Jurnalisme Warga
Legenda Batee Cawan Pingan Batee Raya
Kisah tersebut terdengar lagi dalam perbincangan sahabat saya di Kampus Universitas Islam Kebangsaan Indonesia (Uniki) Bireuen beberapa hari lalu.
Oleh Chairul Bariah
Dosen Fakultas Ekonomi dan Bisnis Universitas Islam Kebangsaan Indonesia (Uniki) dan Anggota FAMe Chapter Bireuen, melaporkan dari Bireuen
CERITA rakyat yang beredar dalam masyarakat dan dipercaya oleh banyak orang sering disebut dengan legenda. Ada kalanya legenda itu bersumber dari cerita yang diambil dari kisah nyata yang benar-benar terjadi di masa dahulu. Namun, ada kalanya bersumber dari cerita rekaan belaka.

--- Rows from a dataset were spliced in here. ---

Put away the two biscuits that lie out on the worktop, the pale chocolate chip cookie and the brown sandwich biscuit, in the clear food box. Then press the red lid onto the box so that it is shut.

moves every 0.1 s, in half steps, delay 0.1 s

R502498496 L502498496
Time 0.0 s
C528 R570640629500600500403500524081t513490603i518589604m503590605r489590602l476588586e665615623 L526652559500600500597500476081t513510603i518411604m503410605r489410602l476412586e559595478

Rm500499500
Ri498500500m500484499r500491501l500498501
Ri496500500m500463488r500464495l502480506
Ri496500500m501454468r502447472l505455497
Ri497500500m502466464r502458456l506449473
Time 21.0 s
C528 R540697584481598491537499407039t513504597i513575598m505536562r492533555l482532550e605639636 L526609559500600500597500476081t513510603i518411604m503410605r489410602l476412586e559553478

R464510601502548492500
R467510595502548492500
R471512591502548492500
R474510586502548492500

Nah, kisah yang terjadi diceritakan kembali oleh masyarakat setempat sering membuat kita penasaran dan ingin melihat lokasinya secara langsung, walaupun tempat yang dituju terkadang penuh rintangan. Bahkan, ada rasa takut jika salah dalam menghimpun datanya karena akan menjadi bumerang bagi diri sendiri.
Delapan tahun lalu, saat menghadiri pesta pernikahan di sebuah desa dalam Kecamatan Juli, Kabupaten Bireuen, ada sekelompok anak muda berbincang dan bercerita tentang kisah sebuah batu besar yang menurut orang-orang tua zaman memiliki keunikan. Saat itu seakan tak percaya dengan cerita yang mereka bahas di bawah sebatang pohon yang rindang. Mereka nyaris tak menghiraukan orang-orang yang lewat di hadapannya.
• Masih Melajang di Umur 38 Tahun, Pria Ini Dipaksa Masuk RSJ oleh Ibunya: Otakmu Bermasalah
Kisah tersebut terdengar lagi dalam perbincangan sahabat saya di Kampus Universitas Islam Kebangsaan Indonesia (Uniki) Bireuen beberapa hari lalu. Dia adalah Chairul Miswar asli dari Kecamatan Juli. Menurut orang tuanya, kisah batu besar yang terletak di Desa Batee Raya, Kecamatan Juli itu adalah kisah legenda yang dipercaya secara turun-temurun. “Datanglah ke sana, ada orang tua kampung yang dapat menceritakannya secara langsung,” katanya.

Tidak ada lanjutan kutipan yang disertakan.